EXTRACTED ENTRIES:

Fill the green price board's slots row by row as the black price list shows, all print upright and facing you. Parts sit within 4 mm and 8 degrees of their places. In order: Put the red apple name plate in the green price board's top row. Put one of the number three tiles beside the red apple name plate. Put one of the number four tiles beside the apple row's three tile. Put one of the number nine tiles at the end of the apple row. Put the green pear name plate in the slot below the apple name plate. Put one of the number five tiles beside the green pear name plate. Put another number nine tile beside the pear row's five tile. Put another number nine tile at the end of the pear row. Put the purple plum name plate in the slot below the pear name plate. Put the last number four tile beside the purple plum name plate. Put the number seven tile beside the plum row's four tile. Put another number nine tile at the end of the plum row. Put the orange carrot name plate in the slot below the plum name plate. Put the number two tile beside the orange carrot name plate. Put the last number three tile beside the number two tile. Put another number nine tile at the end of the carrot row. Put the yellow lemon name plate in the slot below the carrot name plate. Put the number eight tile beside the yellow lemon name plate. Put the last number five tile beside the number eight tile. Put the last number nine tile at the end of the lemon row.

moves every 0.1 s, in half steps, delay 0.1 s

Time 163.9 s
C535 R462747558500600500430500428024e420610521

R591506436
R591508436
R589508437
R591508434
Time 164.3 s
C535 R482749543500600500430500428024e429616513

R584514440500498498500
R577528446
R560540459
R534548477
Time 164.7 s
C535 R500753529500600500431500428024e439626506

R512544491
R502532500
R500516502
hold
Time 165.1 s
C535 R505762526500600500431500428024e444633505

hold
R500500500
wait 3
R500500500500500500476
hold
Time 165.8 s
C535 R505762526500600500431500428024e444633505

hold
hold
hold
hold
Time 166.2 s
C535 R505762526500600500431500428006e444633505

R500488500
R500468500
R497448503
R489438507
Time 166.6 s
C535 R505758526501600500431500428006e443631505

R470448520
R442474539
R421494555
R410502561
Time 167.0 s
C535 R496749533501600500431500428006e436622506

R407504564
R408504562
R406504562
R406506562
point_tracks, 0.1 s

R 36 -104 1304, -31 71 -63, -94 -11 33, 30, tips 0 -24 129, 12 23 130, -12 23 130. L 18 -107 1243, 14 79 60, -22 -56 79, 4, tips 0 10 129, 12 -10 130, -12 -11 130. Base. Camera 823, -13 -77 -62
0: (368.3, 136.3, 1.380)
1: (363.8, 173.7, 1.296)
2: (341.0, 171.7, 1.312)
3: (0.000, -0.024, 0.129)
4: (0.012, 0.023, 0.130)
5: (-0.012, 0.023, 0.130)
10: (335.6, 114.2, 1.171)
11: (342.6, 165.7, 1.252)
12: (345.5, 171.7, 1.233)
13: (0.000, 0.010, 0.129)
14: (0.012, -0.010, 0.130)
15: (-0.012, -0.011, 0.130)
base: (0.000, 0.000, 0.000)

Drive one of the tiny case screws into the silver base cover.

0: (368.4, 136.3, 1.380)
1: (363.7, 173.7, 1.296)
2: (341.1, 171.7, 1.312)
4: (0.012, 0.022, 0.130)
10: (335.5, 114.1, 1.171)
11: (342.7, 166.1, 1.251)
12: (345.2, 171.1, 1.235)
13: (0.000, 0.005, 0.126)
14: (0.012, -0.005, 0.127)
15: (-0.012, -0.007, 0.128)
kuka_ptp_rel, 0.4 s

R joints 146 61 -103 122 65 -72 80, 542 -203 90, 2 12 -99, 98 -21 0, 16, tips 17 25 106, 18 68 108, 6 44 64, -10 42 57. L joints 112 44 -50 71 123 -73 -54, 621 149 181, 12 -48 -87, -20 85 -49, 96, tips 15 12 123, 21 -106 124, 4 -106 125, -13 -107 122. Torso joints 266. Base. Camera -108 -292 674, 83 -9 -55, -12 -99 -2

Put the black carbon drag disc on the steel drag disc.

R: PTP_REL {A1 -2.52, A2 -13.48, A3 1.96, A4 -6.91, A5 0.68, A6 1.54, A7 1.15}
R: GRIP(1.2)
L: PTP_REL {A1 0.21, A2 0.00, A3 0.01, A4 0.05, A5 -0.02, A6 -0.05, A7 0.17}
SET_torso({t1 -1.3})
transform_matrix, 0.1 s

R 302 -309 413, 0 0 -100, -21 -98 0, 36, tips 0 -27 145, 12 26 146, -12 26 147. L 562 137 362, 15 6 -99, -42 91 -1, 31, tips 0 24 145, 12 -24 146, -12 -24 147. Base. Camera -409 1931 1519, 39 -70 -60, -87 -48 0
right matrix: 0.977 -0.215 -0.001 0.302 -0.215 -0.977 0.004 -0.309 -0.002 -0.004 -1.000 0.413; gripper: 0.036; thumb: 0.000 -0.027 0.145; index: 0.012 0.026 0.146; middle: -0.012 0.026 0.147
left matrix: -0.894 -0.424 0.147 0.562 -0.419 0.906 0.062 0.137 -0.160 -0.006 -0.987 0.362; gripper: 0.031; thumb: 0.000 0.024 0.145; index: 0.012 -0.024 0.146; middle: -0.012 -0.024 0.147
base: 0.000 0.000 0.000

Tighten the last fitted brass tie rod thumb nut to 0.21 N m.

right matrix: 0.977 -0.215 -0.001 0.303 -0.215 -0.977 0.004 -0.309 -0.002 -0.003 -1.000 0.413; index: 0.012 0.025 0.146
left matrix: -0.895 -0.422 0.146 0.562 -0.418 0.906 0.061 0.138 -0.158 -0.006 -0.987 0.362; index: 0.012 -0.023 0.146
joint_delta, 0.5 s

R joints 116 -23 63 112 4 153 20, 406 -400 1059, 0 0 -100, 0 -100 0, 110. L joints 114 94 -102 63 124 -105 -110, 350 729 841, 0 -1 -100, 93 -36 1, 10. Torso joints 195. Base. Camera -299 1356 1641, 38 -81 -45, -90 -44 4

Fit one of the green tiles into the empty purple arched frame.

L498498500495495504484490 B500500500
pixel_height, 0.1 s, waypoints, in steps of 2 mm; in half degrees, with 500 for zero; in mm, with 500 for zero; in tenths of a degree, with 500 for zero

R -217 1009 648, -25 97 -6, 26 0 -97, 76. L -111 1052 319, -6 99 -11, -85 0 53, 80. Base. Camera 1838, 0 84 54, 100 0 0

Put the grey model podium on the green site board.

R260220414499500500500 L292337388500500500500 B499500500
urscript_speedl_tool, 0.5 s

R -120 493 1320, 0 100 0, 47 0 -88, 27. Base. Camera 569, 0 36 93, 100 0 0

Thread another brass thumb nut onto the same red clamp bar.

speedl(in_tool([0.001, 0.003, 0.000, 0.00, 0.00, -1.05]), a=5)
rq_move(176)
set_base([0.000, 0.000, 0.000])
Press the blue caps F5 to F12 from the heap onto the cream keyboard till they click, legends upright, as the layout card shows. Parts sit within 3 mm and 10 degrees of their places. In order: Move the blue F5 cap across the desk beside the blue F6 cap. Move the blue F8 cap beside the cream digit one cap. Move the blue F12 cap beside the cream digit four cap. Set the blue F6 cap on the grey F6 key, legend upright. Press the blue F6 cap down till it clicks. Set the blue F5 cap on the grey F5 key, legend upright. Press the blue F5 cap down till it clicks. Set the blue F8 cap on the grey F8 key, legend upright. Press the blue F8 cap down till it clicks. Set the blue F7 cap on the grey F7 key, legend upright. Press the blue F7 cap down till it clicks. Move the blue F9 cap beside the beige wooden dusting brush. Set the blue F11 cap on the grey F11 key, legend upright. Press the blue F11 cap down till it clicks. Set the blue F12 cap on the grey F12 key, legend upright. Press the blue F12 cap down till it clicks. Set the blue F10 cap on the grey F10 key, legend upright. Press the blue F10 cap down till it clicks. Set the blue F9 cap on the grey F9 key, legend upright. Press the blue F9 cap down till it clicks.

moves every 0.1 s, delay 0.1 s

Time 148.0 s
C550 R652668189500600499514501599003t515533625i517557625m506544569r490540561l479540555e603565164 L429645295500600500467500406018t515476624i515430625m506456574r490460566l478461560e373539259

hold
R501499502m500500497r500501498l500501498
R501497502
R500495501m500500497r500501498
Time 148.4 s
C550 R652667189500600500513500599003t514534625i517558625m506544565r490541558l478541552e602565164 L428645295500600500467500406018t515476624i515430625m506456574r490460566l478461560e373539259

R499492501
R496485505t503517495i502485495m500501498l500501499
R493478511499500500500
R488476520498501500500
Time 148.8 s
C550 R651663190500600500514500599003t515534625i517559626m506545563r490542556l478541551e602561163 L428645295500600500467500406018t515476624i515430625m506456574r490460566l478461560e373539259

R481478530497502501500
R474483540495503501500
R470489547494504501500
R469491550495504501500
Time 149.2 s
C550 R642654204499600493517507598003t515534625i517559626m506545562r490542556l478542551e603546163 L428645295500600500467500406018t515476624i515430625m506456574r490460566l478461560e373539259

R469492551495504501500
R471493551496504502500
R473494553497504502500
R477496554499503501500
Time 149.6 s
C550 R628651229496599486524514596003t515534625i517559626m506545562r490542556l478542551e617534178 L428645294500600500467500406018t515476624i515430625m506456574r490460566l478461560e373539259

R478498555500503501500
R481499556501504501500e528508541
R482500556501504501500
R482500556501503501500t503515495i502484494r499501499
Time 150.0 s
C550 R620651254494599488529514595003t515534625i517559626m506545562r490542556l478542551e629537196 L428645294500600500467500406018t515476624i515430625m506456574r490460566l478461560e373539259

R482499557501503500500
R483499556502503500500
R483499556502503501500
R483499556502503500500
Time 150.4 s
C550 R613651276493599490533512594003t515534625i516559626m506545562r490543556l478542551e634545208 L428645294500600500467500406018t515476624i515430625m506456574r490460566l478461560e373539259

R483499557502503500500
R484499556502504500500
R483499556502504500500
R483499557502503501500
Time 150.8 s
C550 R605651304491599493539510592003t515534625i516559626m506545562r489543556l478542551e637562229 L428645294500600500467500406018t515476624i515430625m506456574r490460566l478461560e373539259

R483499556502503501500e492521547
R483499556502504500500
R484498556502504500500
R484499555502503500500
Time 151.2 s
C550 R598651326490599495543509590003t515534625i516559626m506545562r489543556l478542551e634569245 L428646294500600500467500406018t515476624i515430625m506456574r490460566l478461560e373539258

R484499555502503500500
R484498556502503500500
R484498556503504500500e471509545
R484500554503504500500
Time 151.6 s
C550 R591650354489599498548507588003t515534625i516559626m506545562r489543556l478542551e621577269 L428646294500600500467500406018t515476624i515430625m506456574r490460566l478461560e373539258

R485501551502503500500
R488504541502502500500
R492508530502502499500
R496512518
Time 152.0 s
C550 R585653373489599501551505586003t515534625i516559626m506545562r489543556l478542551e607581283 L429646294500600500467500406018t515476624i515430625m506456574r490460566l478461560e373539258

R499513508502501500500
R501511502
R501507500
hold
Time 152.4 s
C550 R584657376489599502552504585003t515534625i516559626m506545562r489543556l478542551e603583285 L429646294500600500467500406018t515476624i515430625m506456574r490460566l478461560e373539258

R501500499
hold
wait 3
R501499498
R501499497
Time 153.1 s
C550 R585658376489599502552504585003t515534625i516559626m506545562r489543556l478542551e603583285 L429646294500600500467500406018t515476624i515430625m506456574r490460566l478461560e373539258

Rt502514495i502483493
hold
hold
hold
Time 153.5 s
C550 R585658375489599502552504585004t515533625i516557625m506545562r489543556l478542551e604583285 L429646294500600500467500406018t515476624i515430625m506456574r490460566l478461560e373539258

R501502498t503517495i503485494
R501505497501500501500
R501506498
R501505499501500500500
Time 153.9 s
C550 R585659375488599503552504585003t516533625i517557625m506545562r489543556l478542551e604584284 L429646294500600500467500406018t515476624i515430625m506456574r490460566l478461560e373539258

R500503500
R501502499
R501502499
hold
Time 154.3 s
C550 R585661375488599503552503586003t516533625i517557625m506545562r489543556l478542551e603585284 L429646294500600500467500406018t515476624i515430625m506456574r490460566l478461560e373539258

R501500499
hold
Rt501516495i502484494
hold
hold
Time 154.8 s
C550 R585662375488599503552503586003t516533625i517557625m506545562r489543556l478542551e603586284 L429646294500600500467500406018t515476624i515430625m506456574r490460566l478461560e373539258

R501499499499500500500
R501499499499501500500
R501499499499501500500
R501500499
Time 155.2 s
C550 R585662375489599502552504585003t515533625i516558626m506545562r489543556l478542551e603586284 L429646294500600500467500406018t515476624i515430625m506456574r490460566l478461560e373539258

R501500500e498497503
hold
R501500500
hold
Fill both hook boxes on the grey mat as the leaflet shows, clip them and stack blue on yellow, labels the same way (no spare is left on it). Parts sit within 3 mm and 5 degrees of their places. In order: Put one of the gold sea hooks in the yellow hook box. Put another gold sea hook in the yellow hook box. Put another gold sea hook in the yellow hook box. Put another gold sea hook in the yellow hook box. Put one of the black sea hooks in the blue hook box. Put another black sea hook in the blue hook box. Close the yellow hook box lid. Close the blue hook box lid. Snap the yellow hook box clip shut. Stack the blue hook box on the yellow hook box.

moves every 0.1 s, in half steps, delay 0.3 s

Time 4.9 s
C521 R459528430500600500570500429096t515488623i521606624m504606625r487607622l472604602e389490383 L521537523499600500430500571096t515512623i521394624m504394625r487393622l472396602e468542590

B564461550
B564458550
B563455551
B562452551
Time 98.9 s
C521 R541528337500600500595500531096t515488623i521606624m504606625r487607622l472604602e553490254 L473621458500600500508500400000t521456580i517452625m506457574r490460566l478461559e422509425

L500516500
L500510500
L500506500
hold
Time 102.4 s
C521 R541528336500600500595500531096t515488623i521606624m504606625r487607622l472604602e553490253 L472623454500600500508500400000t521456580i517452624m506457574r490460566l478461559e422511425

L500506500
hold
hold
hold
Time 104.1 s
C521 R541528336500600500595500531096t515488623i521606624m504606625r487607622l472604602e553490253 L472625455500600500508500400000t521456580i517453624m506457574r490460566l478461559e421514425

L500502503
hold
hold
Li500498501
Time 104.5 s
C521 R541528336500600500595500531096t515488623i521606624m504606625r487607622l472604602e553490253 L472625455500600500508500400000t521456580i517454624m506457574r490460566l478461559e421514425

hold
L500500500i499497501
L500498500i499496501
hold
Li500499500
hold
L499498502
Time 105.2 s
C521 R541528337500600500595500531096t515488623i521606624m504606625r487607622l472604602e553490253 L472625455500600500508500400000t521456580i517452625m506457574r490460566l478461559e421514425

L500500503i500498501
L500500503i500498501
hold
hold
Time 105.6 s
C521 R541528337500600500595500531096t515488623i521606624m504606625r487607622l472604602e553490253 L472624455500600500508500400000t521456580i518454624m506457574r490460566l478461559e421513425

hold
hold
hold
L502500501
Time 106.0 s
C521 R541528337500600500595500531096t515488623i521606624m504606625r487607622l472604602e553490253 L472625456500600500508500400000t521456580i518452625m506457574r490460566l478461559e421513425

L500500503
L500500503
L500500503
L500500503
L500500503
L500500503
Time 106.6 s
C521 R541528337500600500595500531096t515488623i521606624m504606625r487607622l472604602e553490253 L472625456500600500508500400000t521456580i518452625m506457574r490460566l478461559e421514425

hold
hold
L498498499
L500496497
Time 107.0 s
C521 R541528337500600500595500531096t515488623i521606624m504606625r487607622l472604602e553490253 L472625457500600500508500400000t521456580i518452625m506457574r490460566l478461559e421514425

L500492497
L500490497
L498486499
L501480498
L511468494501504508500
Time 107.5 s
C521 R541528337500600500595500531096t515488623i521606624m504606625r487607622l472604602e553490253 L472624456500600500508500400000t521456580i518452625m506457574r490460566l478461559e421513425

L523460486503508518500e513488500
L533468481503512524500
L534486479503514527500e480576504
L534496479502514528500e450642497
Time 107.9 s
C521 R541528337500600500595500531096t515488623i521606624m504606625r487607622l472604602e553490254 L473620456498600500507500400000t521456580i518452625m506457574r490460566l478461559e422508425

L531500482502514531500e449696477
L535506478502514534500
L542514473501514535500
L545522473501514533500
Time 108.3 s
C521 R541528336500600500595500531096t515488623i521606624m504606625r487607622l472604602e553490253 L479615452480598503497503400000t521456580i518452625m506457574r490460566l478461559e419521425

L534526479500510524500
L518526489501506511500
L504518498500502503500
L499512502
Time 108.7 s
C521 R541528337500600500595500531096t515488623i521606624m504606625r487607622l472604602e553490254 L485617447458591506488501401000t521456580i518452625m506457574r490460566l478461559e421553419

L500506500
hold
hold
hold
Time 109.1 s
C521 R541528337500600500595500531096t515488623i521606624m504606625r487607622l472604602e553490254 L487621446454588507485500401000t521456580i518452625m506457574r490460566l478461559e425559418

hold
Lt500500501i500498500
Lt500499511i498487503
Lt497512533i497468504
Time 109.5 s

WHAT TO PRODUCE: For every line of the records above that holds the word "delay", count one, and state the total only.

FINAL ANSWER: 3